Deformation at Oceanic Plate Boundaries: Insights from Geophysical Observations

Abstract

Studies of deformation along submarine plate boundaries are constrained by the difficulties associated with conducting seismic and geodetic measurements on the seafloor. This dissertation advances three geophysical methods (tomography, geodesy, and ambient noise interferometry) to investigate how deformation is accommodated within strain cycles across the principal tectonic systems of the Wilson Cycle: rifting, seafloor spreading, and subduction. At Orca Volcano in the Bransfield Basin, a new tomographic workflow incorporating secondary arrivals through a magma chamber. The tomographic models revealed a transition in rifting style controlled by variations in mantle hydration linked to a tear in the subducting Phoenix slab. At Axial Seamount on the Juan de Fuca Ridge, three years of horizontal acoustic ranging across the caldera demonstrated that inter-eruptive extension is primarily accommodated by volumetric inflation from two pressure sources at different depths, providing new constraints on magma storage geometry and the localization of eruptions.
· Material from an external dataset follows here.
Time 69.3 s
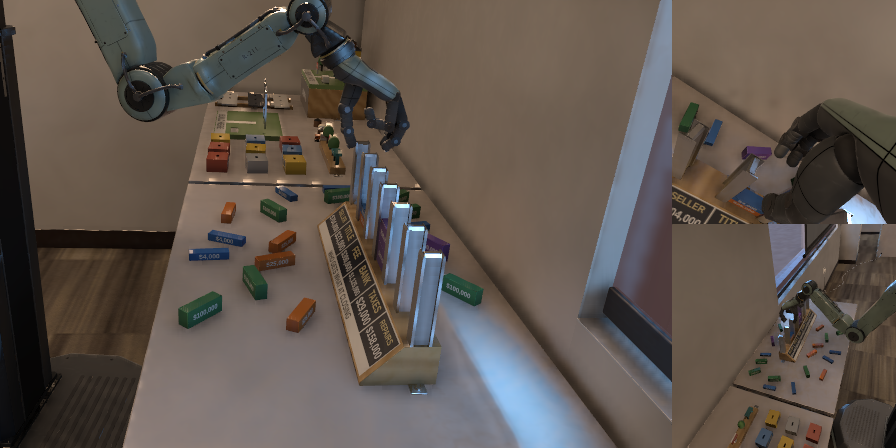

In the Cascadia subduction zone, a decade of ambient noise interferometry with novel denoising methods uncovered distinct regional variations in shallow megathrust dynamics, including evidence for slow slip on protothrusts and fluid migration. Across these three settings, two themes emerged: fluids exert a first-order control on crustal deformation at every stage of the plate tectonic cycle, and slab tears on different depths along the subducting plate influence crustal deformation in distinct ways. Together, these studies demonstrate the value of diverse geophysical methods for resolving deformation processes that remain largely hidden beneath the oceans.